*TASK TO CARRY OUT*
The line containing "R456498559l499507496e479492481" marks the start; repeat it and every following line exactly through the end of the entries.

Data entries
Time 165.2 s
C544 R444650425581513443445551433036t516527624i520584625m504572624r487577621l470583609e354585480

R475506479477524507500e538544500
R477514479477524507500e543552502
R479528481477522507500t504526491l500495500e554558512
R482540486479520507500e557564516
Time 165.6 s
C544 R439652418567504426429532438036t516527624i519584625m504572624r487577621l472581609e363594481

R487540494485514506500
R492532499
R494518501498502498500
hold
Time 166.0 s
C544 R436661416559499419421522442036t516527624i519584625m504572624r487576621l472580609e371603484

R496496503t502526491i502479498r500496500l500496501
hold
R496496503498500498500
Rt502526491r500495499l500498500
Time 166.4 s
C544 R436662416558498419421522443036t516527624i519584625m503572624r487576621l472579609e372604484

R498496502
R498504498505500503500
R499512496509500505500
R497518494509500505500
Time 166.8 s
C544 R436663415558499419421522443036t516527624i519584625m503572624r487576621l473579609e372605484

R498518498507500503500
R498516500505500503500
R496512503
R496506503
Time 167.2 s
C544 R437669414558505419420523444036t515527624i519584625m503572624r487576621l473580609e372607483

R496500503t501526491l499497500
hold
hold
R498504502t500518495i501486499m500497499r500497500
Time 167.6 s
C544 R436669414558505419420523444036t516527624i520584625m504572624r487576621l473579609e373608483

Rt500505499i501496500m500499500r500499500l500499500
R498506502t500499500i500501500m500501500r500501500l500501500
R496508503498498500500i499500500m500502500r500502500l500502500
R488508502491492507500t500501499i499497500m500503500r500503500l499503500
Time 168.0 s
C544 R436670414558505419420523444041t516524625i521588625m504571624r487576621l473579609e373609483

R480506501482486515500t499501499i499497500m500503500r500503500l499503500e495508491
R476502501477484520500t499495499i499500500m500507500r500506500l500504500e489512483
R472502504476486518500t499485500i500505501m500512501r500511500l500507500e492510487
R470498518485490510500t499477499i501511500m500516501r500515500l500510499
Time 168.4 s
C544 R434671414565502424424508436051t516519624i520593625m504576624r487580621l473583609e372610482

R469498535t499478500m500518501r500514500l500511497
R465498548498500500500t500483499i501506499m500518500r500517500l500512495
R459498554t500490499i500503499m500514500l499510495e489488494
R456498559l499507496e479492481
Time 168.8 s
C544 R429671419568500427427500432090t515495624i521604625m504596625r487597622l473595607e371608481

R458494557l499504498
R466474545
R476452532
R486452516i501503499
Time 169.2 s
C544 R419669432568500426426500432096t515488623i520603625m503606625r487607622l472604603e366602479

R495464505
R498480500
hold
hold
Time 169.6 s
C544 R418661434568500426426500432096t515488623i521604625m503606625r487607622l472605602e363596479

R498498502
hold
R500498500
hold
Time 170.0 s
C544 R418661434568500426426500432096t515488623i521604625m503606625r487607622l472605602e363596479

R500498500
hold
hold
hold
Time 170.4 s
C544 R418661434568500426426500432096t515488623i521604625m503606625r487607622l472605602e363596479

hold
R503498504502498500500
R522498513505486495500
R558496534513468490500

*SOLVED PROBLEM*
R456498559l499507496e479492481
Time 168.8 s
C544 R429671419568500427427500432090t515495624i521604625m504596625r487597622l473595607e371608481

R458494557l499504498
R466474545
R476452532
R486452516i501503499
Time 169.2 s
C544 R419669432568500426426500432096t515488623i520603625m503606625r487607622l472604603e366602479

R495464505
R498480500
hold
hold
Time 169.6 s
C544 R418661434568500426426500432096t515488623i521604625m503606625r487607622l472605602e363596479

R498498502
hold
R500498500
hold
Time 170.0 s
C544 R418661434568500426426500432096t515488623i521604625m503606625r487607622l472605602e363596479

R500498500
hold
hold
hold
Time 170.4 s
C544 R418661434568500426426500432096t515488623i521604625m503606625r487607622l472605602e363596479

hold
R503498504502498500500
R522498513505486495500
R558496534513468490500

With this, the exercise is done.